Jonathan: Wow. Well, let’s start.
Black Friday is a time for holiday shopping. We flock to websites for 40% off deals on Christmas cat pajamas, air fryers and impractically large televisions.
But for web engineers, Black Friday means something much different.
Fabio: Black Friday is extremely important because it is the most important weekend of our users.
Shahar: Yeah, and for us it’s also kind of a test for our systems because of course we always need to be super available, highly available all the time. But in Black Friday, it’s extra important.
Jonathan: To give a simple example - think of a big mall, right?
Like, think of yourself going to the mall on Black Friday and there’s no electricity or whatever other problem, you would probably not stay too long and not buy proper stuff. So the virtual space mall is a bit different, but still, the concept is the same.

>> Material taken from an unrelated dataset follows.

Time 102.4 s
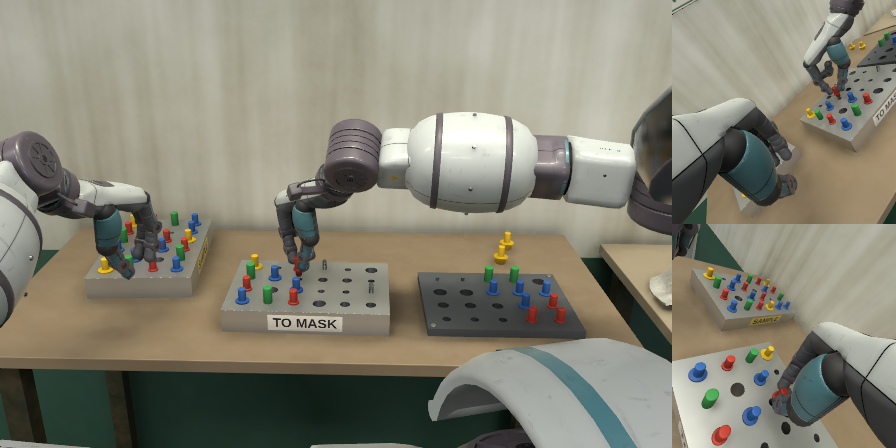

Wix holds a lot of stores in it. And all of these stores are in the same virtual mall.
So we are preparing a lot to make sure our mall is fine and shiny before these days are coming so that none of our users will ever experience any kind of problem, at least not any expected one.
For the people who make the web tick--who keep websites running, and running well, so that the rest of us can do our shopping--Black Friday is a tsunami that comes every year.
Jonathan: That one weekend can have more traffic than the entire month.
It’s quite normal for websites to experience ten times their usual traffic during Black Friday weekend. And, somehow, it was even worse in 2020 than ever before.
Fabio: More than ever during Corona a lot of businesses shut down, they moved to be online only.
Black Friday 2020 was possibly the single most popular day for online shopping in the history of online shopping.
Fabio: We reached I think more than one million requests per minute. So it was extremely, extremely a lot of traffic to be handled.
And it’s precisely because Black Friday is so popular that the cost of error, for the businesses who rely on that income, is incredibly high.
Fabio: The income of these people was relying on us - and we couldn’t betray them.
INTRO TO THE GUESTS
In this episode, to find out how the web stays afloat during the busiest time of the year, we’re going behind the scenes with three people who spent almost the entirety of last Fall making sure that happened.
Shahar: I am Shahar. I am a backend developer at Wix. I am also the owner of Site Assets which is the service that is responsible for calculating all the data that is required for a Wix site to render.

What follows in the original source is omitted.